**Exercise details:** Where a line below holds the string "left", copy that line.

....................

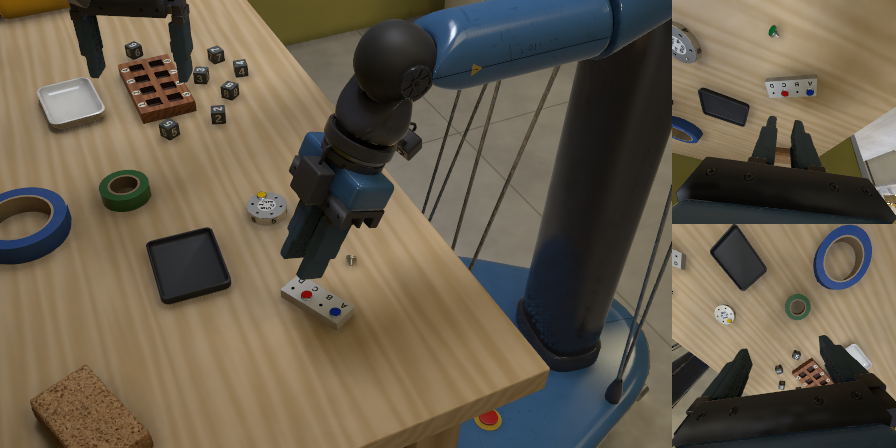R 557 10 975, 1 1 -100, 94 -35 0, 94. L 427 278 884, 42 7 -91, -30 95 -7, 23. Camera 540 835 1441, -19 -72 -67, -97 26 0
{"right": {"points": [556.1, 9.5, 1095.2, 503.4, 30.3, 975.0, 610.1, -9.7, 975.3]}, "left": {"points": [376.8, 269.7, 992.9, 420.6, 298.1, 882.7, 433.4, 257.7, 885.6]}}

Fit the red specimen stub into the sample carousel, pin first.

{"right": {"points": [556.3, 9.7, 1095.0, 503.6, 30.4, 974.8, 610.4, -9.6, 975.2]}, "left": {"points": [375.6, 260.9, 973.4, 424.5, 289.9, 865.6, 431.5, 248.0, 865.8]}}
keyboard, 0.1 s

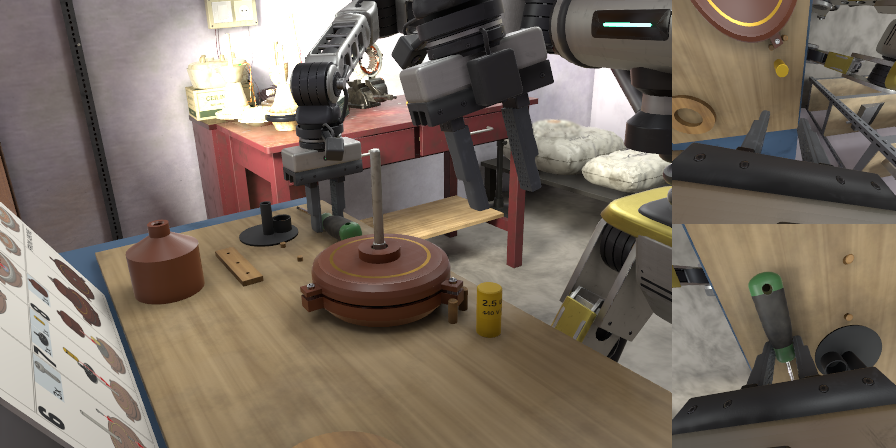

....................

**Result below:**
{"right": {"points": [556.1, 9.5, 1095.2, 503.4, 30.3, 975.0, 610.1, -9.7, 975.3]}, "left": {"points": [376.8, 269.7, 992.9, 420.6, 298.1, 882.7, 433.4, 257.7, 885.6]}}
{"right": {"points": [556.3, 9.7, 1095.0, 503.6, 30.4, 974.8, 610.4, -9.6, 975.2]}, "left": {"points": [375.6, 260.9, 973.4, 424.5, 289.9, 865.6, 431.5, 248.0, 865.8]}}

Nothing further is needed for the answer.